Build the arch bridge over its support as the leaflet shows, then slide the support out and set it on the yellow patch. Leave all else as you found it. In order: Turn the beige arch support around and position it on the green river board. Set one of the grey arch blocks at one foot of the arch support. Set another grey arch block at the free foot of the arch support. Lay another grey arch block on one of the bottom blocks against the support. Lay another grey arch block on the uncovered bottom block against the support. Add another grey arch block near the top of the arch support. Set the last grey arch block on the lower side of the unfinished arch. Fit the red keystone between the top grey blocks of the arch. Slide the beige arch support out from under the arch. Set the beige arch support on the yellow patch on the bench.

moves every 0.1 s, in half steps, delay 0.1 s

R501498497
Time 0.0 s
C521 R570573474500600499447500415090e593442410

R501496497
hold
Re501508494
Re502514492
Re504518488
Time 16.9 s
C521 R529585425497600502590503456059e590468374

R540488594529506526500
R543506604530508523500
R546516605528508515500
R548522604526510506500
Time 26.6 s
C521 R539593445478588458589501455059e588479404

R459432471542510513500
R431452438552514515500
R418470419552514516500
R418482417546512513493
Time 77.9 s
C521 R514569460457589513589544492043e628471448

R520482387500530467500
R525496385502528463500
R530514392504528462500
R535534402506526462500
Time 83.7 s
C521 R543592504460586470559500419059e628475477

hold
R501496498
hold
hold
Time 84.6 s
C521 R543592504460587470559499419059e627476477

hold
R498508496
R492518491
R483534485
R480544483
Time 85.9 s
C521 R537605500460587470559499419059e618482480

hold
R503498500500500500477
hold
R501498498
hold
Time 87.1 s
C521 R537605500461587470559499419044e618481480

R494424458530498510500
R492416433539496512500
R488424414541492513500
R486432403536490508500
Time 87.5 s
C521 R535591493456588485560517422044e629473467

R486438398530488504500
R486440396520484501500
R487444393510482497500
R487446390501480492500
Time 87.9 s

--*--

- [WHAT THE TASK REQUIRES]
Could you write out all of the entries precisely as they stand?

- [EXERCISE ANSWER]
Build the arch bridge over its support as the leaflet shows, then slide the support out and set it on the yellow patch. Leave all else as you found it. In order: Turn the beige arch support around and position it on the green river board. Set one of the grey arch blocks at one foot of the arch support. Set another grey arch block at the free foot of the arch support. Lay another grey arch block on one of the bottom blocks against the support. Lay another grey arch block on the uncovered bottom block against the support. Add another grey arch block near the top of the arch support. Set the last grey arch block on the lower side of the unfinished arch. Fit the red keystone between the top grey blocks of the arch. Slide the beige arch support out from under the arch. Set the beige arch support on the yellow patch on the bench.

moves every 0.1 s, in half steps, delay 0.1 s

R501498497
Time 0.0 s
C521 R570573474500600499447500415090e593442410

R501496497
hold
Re501508494
Re502514492
Re504518488
Time 16.9 s
C521 R529585425497600502590503456059e590468374

R540488594529506526500
R543506604530508523500
R546516605528508515500
R548522604526510506500
Time 26.6 s
C521 R539593445478588458589501455059e588479404

R459432471542510513500
R431452438552514515500
R418470419552514516500
R418482417546512513493
Time 77.9 s
C521 R514569460457589513589544492043e628471448

R520482387500530467500
R525496385502528463500
R530514392504528462500
R535534402506526462500
Time 83.7 s
C521 R543592504460586470559500419059e628475477

hold
R501496498
hold
hold
Time 84.6 s
C521 R543592504460587470559499419059e627476477

hold
R498508496
R492518491
R483534485
R480544483
Time 85.9 s
C521 R537605500460587470559499419059e618482480

hold
R503498500500500500477
hold
R501498498
hold
Time 87.1 s
C521 R537605500461587470559499419044e618481480

R494424458530498510500
R492416433539496512500
R488424414541492513500
R486432403536490508500
Time 87.5 s
C521 R535591493456588485560517422044e629473467

R486438398530488504500
R486440396520484501500
R487444393510482497500
R487446390501480492500
Time 87.9 s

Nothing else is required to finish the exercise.